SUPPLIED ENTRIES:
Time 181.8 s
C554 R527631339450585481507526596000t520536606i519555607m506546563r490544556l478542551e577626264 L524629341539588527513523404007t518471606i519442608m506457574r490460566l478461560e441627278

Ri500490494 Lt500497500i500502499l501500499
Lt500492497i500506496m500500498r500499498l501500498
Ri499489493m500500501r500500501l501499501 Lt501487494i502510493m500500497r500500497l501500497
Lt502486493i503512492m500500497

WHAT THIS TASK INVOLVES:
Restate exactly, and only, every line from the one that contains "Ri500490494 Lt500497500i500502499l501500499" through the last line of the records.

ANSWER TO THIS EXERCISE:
Ri500490494 Lt500497500i500502499l501500499
Lt500492497i500506496m500500498r500499498l501500498
Ri499489493m500500501r500500501l501499501 Lt501487494i502510493m500500497r500500497l501500497
Lt502486493i503512492m500500497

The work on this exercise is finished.